Yaptırımların gölgesinde İran ekonomisi nereye gidiyor? |
İran ekonomisi uzun süredir tek bir kelimeyle özetlersek tek alımıza gelen yaptırımlar olur. Ancak her ekonomik hikâye gibi İran’ın ki de yalnızca dış baskılardan ibaret değil. Bugün Tahran sokaklarında hissedilen ekonomik sıkışmışlık; petrol gelirlerinden döviz rejimine, demografik yapıdan bölgesel jeopolitiğe kadar uzanan çok katmanlı bir denklemin sonucu. Asıl soru şu: İran, mevcut koşullar altında ekonomik geleceğini yeniden inşa edebilir mi, yoksa kronik bir durağanlığa mı mahkûm?

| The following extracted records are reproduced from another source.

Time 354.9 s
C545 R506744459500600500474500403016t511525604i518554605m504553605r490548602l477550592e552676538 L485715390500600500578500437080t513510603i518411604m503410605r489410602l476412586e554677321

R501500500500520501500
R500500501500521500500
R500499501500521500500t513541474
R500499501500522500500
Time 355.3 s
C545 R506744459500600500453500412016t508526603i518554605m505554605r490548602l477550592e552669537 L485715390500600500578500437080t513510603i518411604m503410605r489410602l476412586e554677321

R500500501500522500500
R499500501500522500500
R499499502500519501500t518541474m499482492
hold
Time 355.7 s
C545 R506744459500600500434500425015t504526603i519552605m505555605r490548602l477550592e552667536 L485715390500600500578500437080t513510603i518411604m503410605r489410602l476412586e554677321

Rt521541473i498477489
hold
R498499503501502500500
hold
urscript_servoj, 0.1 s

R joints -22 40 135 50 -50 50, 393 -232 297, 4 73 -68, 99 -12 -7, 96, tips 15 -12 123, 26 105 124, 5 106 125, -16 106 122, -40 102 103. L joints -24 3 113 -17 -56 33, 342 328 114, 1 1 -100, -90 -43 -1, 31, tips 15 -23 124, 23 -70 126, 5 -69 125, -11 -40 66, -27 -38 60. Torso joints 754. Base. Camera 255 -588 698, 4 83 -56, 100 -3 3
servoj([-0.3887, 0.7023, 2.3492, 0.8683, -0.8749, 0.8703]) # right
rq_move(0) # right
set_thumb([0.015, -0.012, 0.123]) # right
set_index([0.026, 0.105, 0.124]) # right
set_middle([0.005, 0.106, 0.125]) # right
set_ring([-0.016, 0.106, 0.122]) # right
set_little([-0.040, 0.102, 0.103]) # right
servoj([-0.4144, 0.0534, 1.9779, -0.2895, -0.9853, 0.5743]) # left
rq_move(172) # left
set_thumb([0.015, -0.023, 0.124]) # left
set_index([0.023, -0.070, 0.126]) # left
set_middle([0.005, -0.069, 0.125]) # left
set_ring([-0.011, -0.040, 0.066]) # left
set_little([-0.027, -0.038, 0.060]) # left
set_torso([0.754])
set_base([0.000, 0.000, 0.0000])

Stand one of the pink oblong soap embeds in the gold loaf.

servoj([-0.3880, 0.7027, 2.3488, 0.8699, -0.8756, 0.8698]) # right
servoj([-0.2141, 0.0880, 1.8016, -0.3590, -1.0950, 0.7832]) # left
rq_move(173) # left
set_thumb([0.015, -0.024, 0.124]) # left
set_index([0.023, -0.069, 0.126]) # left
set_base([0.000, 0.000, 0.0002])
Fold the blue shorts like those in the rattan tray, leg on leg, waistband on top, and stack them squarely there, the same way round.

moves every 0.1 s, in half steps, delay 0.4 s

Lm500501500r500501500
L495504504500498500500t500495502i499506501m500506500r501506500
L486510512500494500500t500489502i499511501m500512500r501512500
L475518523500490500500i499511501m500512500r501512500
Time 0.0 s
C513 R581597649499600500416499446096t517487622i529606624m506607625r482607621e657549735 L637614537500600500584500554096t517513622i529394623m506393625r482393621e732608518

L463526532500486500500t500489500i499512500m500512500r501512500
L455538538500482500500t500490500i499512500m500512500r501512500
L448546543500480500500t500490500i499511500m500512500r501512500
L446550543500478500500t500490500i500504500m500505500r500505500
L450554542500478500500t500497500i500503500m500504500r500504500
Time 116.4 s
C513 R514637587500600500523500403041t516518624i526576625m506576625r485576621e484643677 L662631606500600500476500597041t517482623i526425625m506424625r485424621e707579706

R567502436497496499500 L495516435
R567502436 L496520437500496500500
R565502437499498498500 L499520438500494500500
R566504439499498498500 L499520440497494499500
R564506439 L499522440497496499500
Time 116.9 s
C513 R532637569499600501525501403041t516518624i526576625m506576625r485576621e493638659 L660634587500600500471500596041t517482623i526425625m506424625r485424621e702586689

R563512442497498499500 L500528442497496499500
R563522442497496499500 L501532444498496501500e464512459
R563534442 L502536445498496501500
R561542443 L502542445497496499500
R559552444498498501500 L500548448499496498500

İran, dünyanın en büyük hidrokarbon rezervlerinden birine sahip. Ancak bu zenginlik, ekonomiye beklenen katkıyı sağlayamıyor. Yaptırımlar nedeniyle petrol ihracatı sınırlı, elde edilen gelirler ise ya indirimli satışlara ya da dolaylı ticaret kanallarına bağımlı. Bu durum, devlet bütçesini sürekli kırılgan kılıyor. Petrol fiyatları yükselse bile İran’ın bundan tam anlamıyla faydalanamaması, ülkeyi çok bilinmeyenli bir denklem ile karşı karşıya bırakıyor: Kaynak var ama erişim yok. Bu tablo, kamu harcamalarında süreklilik sorununa yol açıyor. Sosyal destekler, sübvansiyonlar ve kamu maaşları enflasyon karşısında erirken, devletin manevra alanı daralıyor. Sonuç olarak ekonomi, büyümekten çok ayakta kalmaya odaklanıyor.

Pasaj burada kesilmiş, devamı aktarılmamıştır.